Ann Nadge (1949 - born in Adelaide in 1949, and is a former deputy headmistress in Sydney, Australia. She has recently started a new phase of her life back in Adelaide where she was educated. Having traveled extensively, she now spends time in a number of endeavors including sessional work for the University of Adelaide and her work on Schools ministry. She has four collections of poetry published by Ginninderra Press in Canberra, one of the few Australian publishers who still promotepoetry. Corrugations was published in 2003, Fence Music in 2004 and Shifting Light in 2006, and Occupying Silence in 2007 She has also been published in the Southern Ocean Review (N.Z) and the Methuen Book of Poems for Everyday (Methuen U.K 2005), and has contributed to an anthology of reflections on the work of Jane Austen - Jane Austen: Antipodean Views. In addition to poetry, she has published several academic articles, following research whilst an associate in the Faculty of Education, University of Cambridge. She also writes for special occasions including A Blessing Be Told which was performed in the Sydney Opera House in December 2000,andHis Living Wings Upholding on the occasion of the sesquicentenary of St Catherine's Anglican School for Girls in March, 2006. Ann has previously been involved in a poems for hospitals project, and is now looking into beginning the Australian Poems in the Waiting Room in conjunction with the original UK scheme.

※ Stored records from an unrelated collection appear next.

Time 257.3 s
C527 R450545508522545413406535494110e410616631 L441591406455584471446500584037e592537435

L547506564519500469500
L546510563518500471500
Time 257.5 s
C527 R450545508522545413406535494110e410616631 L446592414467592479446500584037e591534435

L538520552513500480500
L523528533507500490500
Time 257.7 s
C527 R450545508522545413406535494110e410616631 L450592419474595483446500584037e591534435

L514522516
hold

Not Even the wet rustle of rain can dampen today. Your letter buoys me above oil-rainbow puddles like a paper boat, so that even soaked to the skin, I am grinning.

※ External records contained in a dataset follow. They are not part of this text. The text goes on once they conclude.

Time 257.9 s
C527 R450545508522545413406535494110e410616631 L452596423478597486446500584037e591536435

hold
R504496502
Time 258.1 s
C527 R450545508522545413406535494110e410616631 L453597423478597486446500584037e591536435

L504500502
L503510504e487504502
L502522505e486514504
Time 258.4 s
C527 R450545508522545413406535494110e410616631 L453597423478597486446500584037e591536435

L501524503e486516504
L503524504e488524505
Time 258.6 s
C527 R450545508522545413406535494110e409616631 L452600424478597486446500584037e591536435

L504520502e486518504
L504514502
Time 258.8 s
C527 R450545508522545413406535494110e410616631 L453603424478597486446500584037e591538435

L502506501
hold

Ben Ziman-Bright (1983- born in London and first came to notice as a poet when, aged 18, he was named a prize-winner in the Poetry Society's Foyles Young Poets of the Year. In 2004, while reading English at the University of Birmingham, Ben's poem Rhapsody was a prize winner in the Young Poets on the Underground contest and was subsequently exhibited across the London Underground. Rhapsody has since been used as an exam text in Ireland for the English Higher 2007 paper by tens of thousands of students. Since then, Ben's poetry has gained wider recognition and has been published in a variety of literary journals including Magma and The Liberal. Not Even was originally the winning entry for the 2007 for poems short enough to fit in one text message, although his was one of the very few not written in 'text speak'. Ben now works as a legal professional in London and continues to write poetry and take part in readings and workshops across the capital.